Для того чтобы могли конституироваться пять больших кланов, из которых, как полагают Оджибве, состоит их общество, нужно чтобы от шести сверхъестественных персонажей осталось только пять, а один должен быть изгнан. По мнению народности Тикопиа, когда чужое божество пожелало, чтобы местные боги приготовили в честь него трапезу, предки смогли сохранить четыре «тотемических» растения.
Во всех этих случаях, следовательно, дискретная система получается в результате разрушения элементов или удаления их из исходной непрерывной совокупности[65].
Я здесь привожу выборку цитат не только из «Тотемизма сегодня», но и из «Сырого и приготовленного», где применяется и усиливается тот же тип анализа.
В интерпретации Леви-Стросса, как вы видите, постоянно повторяются такие термины, как изъятие, разрушение, радикальное устранение, но они никогда не относятся к реальному насилию, направленному против реального индивидуума. Речь всегда идет об объектах, занимающих определенное положение на топологическом поле. Устраняемые элементы - это антропоморфное божество, которое «изгоняется» в мифе оджибве, но также и тотемические растительные продукты, принесенные Тикарау, которые замещают самого Тикарау. Тот факт, что во втором случае также имеет место устранение «антропоморфного» божества, как сказал бы Леви-Стросс, составляет еще один момент, объединяющий оба мифа, но Леви-Стросс молчит по этому поводу.

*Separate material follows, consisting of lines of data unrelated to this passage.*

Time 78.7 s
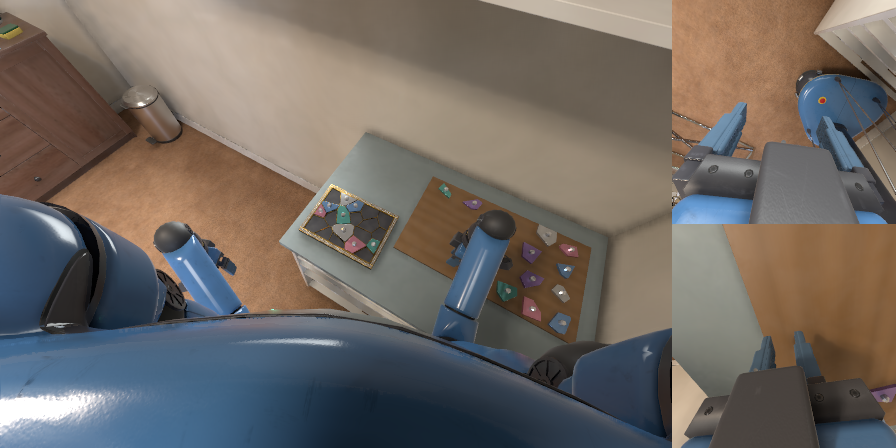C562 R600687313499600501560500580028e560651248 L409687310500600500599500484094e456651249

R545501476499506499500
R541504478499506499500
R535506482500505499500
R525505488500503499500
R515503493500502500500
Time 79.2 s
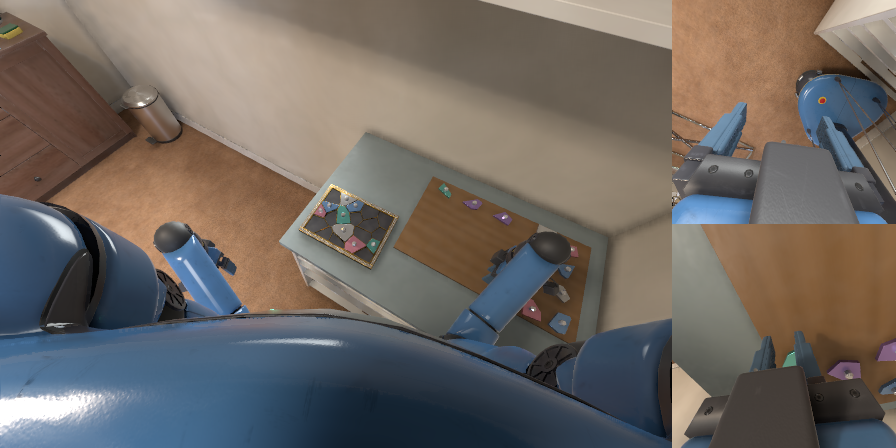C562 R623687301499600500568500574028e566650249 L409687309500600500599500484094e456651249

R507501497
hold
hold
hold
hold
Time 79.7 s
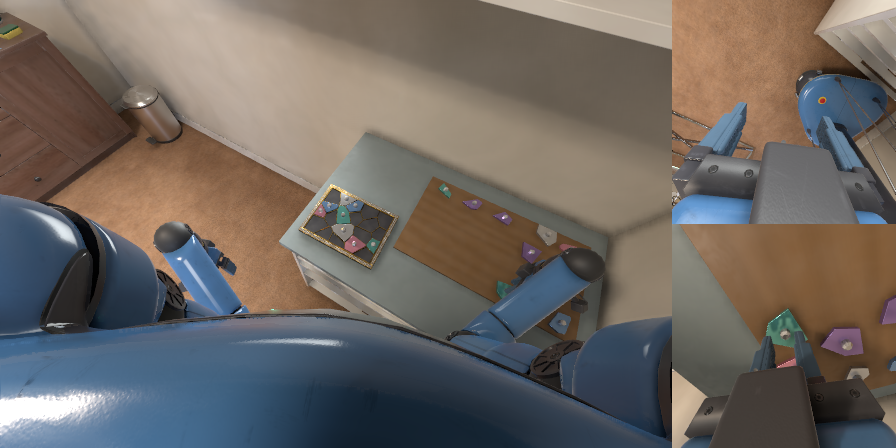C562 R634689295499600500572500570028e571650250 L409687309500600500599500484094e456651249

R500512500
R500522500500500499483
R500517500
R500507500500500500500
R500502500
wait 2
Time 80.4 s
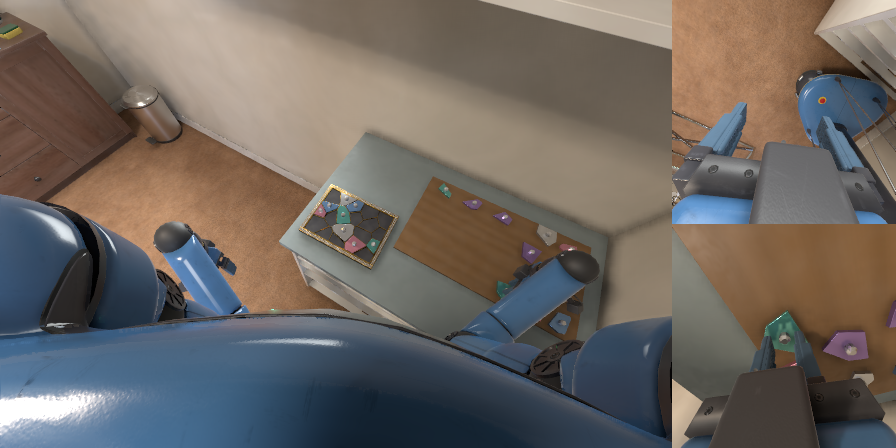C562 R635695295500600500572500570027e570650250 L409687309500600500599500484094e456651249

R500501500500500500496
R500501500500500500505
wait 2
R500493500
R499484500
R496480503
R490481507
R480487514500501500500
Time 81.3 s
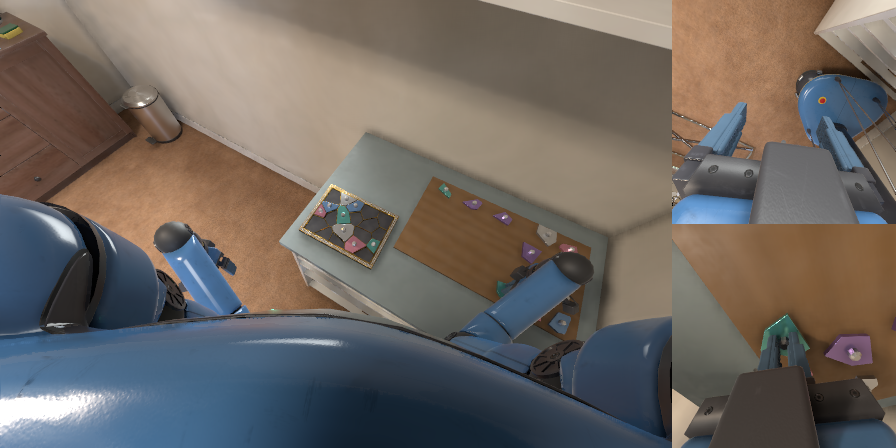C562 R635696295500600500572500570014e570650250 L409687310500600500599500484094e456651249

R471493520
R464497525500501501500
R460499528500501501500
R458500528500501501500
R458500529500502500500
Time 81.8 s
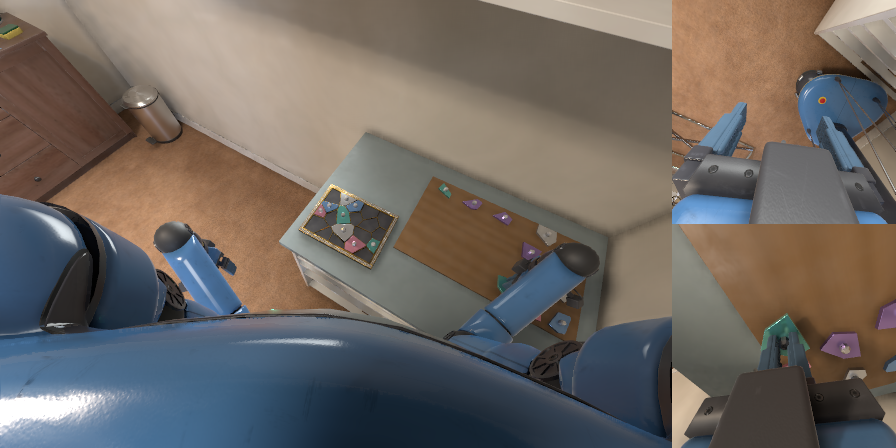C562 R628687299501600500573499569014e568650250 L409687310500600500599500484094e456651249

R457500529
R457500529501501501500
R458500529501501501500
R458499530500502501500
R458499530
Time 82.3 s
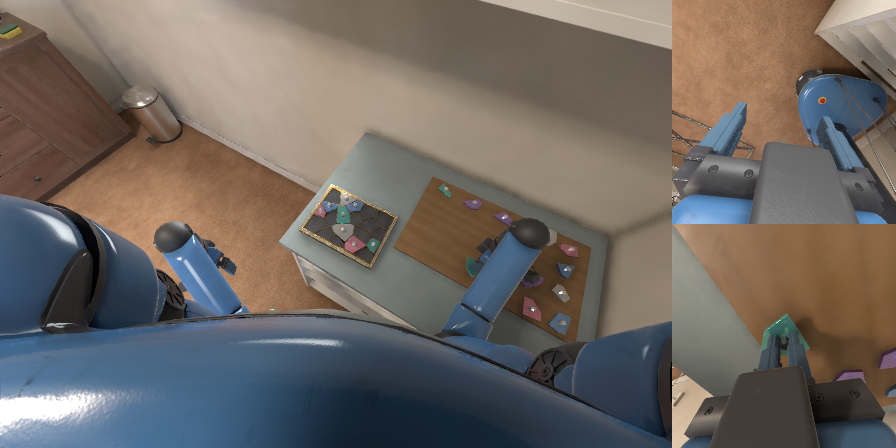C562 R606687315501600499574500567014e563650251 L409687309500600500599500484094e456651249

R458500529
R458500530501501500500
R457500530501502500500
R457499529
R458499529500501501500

С точки зрения Леви-Стросса радикальное изъятие одного фрагмента из множества: изгнание бога, истребление живых существ или пищевых продуктов -всегда было лишь разными способами «разрешения проблемы перехода от непрерывного ряда к дискретному». Состояние неразличенности, свойственное началу мифа, интерпретируется как чрезмерная и односторонняя перегрузка. Для различения необходимо, чтобы между объектами были зазоры, которые позволяли бы мысли плавно перетекать и которых, согласно Леви-Строссу, в начале мифа еще недоставало. Таким образом, рождение мысли сталкивалось с проблемой расчистки места, отделения одного объекта от другого для их различения, и как раз это, говорит нам Леви-Стросс, кажется, и совершалось посредством изъятия-устранения одного из элементов.

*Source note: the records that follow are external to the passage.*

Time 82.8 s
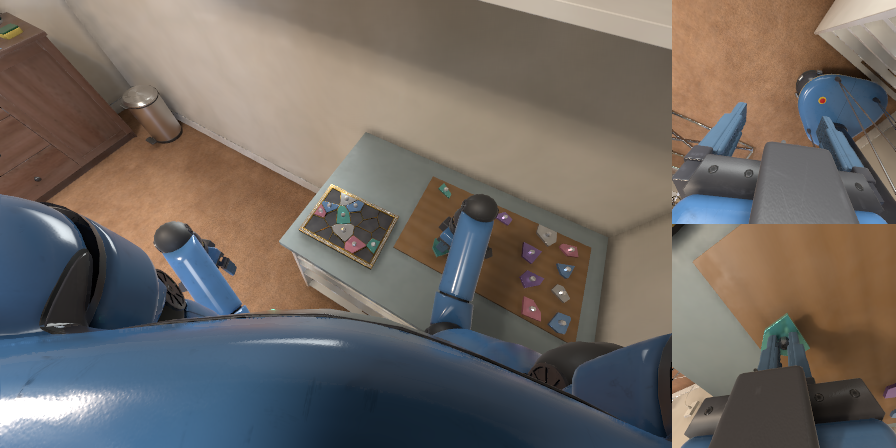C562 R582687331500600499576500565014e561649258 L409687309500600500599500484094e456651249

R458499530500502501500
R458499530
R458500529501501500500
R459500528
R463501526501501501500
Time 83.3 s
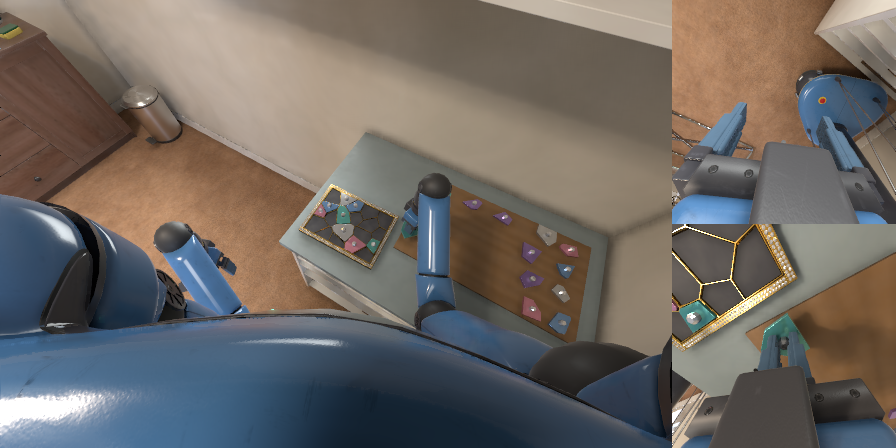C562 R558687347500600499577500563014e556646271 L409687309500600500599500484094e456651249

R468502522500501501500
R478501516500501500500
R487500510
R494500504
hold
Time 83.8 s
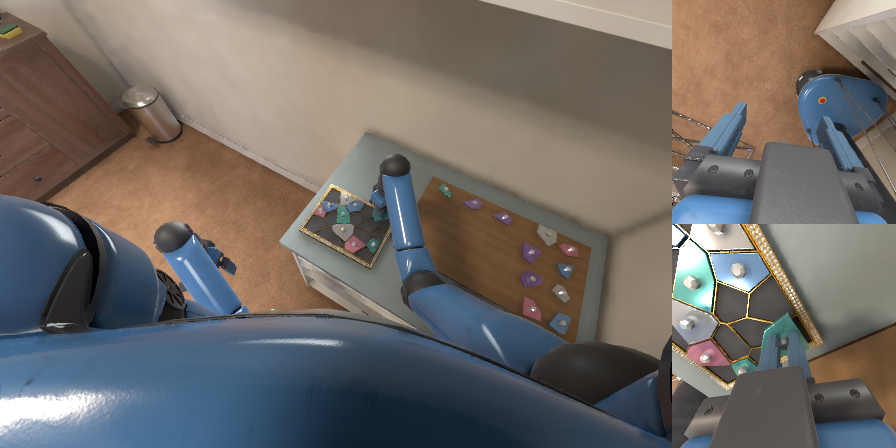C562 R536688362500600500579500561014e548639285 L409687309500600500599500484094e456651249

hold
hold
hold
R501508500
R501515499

Структурализм, как мысль о различии, необходимо видит вещи в терминах пространства, а мифическая мысль, по Леви-Строссу, создавая сказочную драму, пытается всего лишь придать пространственный характер различиям, представить в метафорическом виде процесс различения. Иными словами, уже эта неприрученная мысль была структурализмом, но диким структурализмом, который смешивает процесс различения с реальным событием, поскольку не способен еще воспринять его достаточно абстрактным образом. Мифу еще предстоит учиться, но он на правильном пути, на пути самого Леви-Стросса.

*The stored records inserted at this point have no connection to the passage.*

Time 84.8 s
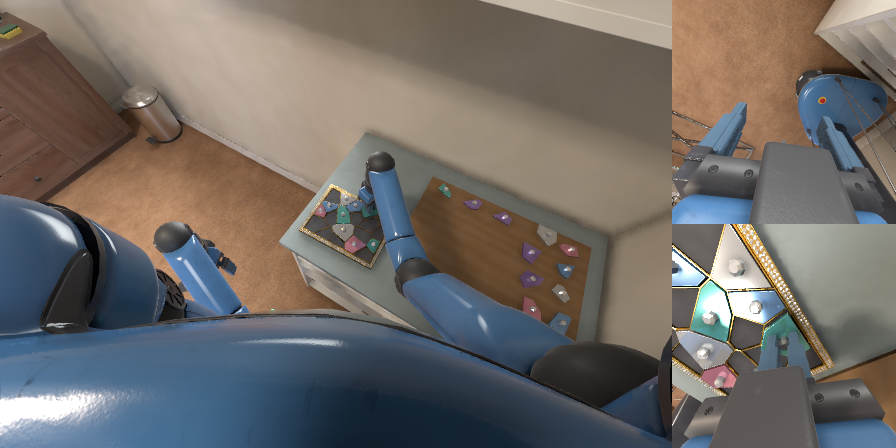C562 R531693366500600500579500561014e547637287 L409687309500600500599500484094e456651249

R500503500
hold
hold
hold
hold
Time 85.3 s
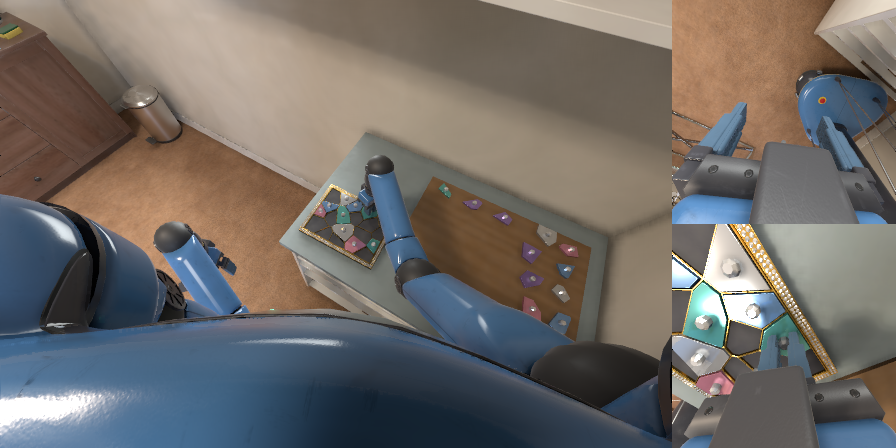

Нетрудно показать, что подобная интерпретация несостоятельна. Если драма сводится к процедуре по расчистке мифического поля, то нужно, чтобы удаляемый объект (или объекты) был с самого начала частью этого поля. Если по случайности он не является его частью, а был инородным телом, позднее помещенным в это поле, то его изъятие не высвободило бы никакого места по сравнению с прежней ситуацией.
В моем представлении именно это происходит в случае с обоими мифами, поскольку устраненный фрагмент в обоих случаях - это божество, которое как в тексте оджибве, так и в тексте тикопиа не является частью первоначального мифического поля и представляется нам как гость. Топологическая схема Леви-Стросса рушится.